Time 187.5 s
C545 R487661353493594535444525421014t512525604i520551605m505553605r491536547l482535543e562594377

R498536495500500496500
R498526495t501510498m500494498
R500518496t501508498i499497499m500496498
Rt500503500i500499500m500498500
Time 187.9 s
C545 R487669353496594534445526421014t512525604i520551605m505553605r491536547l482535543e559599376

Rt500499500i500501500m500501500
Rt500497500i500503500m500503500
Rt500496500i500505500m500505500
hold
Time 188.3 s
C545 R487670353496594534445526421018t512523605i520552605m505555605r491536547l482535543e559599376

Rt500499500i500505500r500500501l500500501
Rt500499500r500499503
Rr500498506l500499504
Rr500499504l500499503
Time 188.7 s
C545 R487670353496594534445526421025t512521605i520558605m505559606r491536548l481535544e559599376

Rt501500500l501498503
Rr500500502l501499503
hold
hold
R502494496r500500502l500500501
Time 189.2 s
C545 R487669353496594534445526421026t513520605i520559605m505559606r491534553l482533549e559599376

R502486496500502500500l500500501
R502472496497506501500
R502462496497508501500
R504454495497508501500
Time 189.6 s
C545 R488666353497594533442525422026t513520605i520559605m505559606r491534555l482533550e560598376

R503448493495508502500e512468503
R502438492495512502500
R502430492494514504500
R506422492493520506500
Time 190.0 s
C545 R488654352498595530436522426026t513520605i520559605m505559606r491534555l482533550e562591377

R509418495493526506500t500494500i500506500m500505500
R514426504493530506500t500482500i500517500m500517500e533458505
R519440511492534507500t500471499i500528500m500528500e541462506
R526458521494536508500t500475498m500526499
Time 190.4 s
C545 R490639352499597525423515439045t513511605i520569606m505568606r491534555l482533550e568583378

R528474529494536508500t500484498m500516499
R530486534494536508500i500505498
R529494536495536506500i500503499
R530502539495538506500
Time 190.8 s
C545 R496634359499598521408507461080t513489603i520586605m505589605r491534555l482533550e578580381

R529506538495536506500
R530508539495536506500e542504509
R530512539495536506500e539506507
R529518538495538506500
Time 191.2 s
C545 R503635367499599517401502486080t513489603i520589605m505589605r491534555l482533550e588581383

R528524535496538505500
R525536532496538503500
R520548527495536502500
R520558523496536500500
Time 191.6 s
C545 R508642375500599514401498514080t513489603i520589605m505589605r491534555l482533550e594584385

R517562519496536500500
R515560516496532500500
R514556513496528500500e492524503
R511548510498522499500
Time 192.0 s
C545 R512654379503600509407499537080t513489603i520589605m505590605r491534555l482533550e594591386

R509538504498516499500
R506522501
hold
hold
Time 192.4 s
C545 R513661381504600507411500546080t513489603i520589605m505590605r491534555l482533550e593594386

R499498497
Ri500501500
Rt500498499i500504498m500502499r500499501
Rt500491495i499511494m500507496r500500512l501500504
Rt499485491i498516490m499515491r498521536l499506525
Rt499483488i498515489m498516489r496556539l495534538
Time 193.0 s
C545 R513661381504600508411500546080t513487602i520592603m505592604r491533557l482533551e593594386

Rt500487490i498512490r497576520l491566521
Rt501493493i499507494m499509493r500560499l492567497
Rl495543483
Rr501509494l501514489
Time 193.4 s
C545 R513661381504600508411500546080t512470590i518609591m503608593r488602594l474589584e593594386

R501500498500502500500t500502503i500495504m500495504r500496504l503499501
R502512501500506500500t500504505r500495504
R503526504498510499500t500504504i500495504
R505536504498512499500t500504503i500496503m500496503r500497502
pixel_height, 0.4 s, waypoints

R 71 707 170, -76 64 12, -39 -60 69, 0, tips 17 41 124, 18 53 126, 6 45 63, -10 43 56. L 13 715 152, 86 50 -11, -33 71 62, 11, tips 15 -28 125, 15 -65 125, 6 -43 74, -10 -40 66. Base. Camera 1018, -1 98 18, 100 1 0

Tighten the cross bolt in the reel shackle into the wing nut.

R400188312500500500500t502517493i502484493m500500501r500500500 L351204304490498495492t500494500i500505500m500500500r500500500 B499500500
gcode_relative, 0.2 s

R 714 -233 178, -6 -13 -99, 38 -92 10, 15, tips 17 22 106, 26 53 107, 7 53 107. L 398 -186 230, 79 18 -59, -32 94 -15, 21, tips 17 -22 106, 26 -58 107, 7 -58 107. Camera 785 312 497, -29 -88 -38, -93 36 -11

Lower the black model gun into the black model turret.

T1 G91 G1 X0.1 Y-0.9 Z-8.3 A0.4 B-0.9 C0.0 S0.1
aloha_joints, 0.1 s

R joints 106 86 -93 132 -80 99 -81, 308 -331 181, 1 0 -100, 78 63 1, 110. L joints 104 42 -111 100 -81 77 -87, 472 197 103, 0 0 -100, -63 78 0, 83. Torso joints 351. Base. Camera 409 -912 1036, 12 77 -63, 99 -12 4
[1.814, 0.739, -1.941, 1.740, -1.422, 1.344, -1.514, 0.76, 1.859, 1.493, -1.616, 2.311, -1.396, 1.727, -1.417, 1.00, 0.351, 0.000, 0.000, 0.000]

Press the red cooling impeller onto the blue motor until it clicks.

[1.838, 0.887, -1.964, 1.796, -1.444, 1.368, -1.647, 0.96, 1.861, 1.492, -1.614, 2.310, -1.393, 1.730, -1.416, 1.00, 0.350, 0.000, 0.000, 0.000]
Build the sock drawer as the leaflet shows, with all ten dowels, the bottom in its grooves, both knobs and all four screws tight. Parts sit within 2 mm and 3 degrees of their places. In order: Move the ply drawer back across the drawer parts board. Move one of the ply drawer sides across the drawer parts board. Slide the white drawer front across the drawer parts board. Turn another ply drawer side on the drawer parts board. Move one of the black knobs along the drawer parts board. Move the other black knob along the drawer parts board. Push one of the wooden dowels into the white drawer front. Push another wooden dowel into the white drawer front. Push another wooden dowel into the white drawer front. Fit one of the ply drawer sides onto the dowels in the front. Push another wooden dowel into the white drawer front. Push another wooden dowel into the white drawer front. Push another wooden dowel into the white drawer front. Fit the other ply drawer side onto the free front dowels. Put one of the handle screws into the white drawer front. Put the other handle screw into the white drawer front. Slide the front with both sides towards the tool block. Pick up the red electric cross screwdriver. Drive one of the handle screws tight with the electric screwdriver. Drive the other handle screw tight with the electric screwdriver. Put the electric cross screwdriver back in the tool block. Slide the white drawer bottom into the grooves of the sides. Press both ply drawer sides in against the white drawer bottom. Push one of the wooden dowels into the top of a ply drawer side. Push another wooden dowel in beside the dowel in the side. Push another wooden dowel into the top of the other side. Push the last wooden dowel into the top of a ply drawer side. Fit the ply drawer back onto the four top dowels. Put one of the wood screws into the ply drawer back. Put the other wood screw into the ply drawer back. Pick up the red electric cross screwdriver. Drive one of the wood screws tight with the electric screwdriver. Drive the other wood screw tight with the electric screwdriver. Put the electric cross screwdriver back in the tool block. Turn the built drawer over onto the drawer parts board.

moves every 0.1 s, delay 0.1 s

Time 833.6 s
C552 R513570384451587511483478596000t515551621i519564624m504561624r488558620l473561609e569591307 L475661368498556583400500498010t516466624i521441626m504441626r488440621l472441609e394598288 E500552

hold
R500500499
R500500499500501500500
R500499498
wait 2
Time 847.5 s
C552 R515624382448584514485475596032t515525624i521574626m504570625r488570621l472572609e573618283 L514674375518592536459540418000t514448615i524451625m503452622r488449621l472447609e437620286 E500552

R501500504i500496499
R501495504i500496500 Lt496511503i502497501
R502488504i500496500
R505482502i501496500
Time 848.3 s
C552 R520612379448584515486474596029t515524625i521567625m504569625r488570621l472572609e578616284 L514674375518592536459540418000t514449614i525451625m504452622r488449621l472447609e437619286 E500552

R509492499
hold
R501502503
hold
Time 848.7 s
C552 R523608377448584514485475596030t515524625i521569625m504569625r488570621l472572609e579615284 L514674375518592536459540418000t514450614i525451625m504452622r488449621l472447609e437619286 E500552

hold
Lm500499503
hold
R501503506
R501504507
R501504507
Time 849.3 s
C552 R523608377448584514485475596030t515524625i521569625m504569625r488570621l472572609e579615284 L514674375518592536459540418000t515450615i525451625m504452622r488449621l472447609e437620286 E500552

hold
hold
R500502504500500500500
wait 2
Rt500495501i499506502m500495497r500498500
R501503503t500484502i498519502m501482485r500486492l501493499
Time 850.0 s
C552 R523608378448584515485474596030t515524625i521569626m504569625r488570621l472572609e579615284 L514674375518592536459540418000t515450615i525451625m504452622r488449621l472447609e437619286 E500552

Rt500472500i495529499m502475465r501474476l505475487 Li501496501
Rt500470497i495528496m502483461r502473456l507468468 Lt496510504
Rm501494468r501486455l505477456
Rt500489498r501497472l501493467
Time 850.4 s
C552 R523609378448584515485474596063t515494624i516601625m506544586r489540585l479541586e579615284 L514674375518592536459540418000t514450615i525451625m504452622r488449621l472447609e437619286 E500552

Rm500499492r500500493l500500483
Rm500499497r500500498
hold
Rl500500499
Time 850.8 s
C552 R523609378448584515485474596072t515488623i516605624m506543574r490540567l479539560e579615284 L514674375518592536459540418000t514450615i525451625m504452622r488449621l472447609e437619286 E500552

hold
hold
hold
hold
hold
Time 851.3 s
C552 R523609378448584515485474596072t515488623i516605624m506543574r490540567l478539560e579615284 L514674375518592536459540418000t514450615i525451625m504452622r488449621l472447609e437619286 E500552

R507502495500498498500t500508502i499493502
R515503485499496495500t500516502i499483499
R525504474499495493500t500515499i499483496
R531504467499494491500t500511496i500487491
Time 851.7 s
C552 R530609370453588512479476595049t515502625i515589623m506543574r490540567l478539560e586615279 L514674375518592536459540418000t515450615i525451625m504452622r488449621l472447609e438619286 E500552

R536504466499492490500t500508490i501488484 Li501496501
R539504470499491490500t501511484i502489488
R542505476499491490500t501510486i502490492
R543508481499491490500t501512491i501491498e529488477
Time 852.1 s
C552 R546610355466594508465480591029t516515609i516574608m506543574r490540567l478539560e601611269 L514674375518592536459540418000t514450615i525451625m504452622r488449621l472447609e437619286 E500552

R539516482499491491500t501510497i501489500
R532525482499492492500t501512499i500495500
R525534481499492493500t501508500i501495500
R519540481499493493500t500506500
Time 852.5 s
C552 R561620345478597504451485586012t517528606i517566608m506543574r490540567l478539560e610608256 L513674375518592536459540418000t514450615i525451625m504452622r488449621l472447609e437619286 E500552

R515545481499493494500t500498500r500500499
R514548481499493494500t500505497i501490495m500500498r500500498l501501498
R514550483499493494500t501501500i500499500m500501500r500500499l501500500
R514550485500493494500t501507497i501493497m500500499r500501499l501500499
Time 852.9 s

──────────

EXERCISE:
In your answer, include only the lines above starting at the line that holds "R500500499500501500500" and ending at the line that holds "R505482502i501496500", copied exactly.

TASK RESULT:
R500500499500501500500
R500499498
wait 2
Time 847.5 s
C552 R515624382448584514485475596032t515525624i521574626m504570625r488570621l472572609e573618283 L514674375518592536459540418000t514448615i524451625m503452622r488449621l472447609e437620286 E500552

R501500504i500496499
R501495504i500496500 Lt496511503i502497501
R502488504i500496500
R505482502i501496500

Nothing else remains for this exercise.